Rahim Islam
Puisi Abdul Haris
Booegies
Hajar tersipu
Di sisi sang raja
Titah bergema
“Engkau putriku
Kunikahkan dengan sang Hanif”
Mesir berpesta
Tiga hari tiga malam
Kala pesta redup
Volume tamborin mengecil
Rahim Hajar berbuah
Sembilan bulan lewat
Tangis bayi melengking
Di lorong-lorong fir’aun,
puri utama Mesir
Pesta digelar
Volume tamborin memekakkan telinga
Sang Hanif bergetar
Bayi itu harus ke Lembah Bakkah
Kemewahan bukan rumahnya
Gurun dan terik mentari menantinya
Hajar memboyong putranya
Menuju dunia baru
Fir’aun nan megah
bukan tempatnya
Sang Hanif menuntun
Diiringi sembilan dayang-dayang sembilan jongos
Karavan menuju Hijaz
Kawasan senyap berbenteng padang pasir tiada bertepi
Di bukit Abu Qubais
Sang Hanif melongok
Mencari tempat memasang tenda
“Turunkan muatan di lembah datar itu”
Sang bayi tergolek di atas permadani
Kakinya menyentak
Dari balik pasir
Mengalir air
“Zamzam…Zamzam…”
seru Hajar
Sabda sang Hanif
“Engkau anakku
Kau temukan air di tanah gersang
Kau beri kami kehidupan
Kau beri bumi harapan”
Sabtu, 23 November 2013
Puisi ini ditulis
untuk menyegarkan sejarah Siti Hajar, istri Nabi Ibrahim. Hajar dituduh budak Abyssinia (Ethiopia). Dalam bahasa Abyssinia, hajar berarti kota.
Nabi Ibrahim
membawa Hajar ke Mekkah yang tak bertuan.
Tiada seorang pun di sana. Ihwal
ini untuk menghindari rasa cemburu Sarah, istri pertama Nabi Ibrahim. Sumber konflik ialah Hajar melahirkan
Ismail. Sementara Sarah belum dikaruniai
anak. Ini aneh, menimbulkan curiga. Sebab, Sarah sendiri yang menyuruh suaminya
mengawini budak hitam tersebut.
Orientalis
penyembah patung bukan hanya menuding sembrono.

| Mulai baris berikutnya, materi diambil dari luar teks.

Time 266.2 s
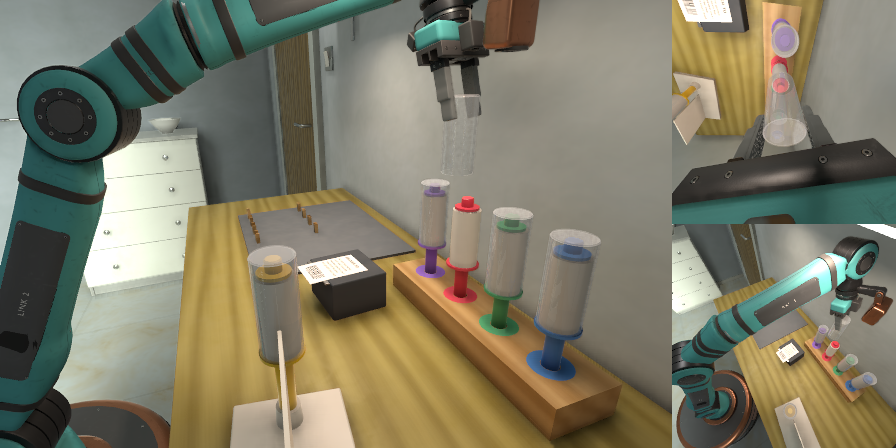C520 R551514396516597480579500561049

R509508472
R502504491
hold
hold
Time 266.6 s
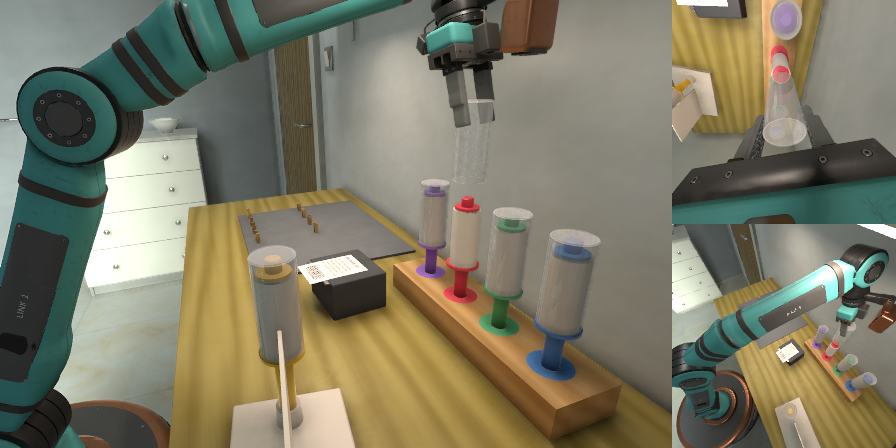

Mereka juga mendiskreditkan Islam dengan istilah Hajarisme. Maksudnya Islam berasal dari budak Afrika
bernama Hajar.
Pada peradaban
modern, sulit mencerna seorang istri dengan bayi ditinggal sendiri di daerah
tanpa penduduk. Mekkah saat itu belum
berpenghuni. Bahkan, rumput pun ogah
tumbuh. Tak ada sumur. Manusia macam apa yang tega menyingkirkan
istri dan putranya ke teritorial ganas itu?
Sarah bukan budak. Ia putri raja Mesir. Hari-harinya hanya di fir’aun yang penuh pesona. Fir’aun merupakan nama istana raja
Mesir. Istilah itu kemudian berubah
makna. Fir’aun bukan lagi istana, namun, gelar bagi penguasa Mesir.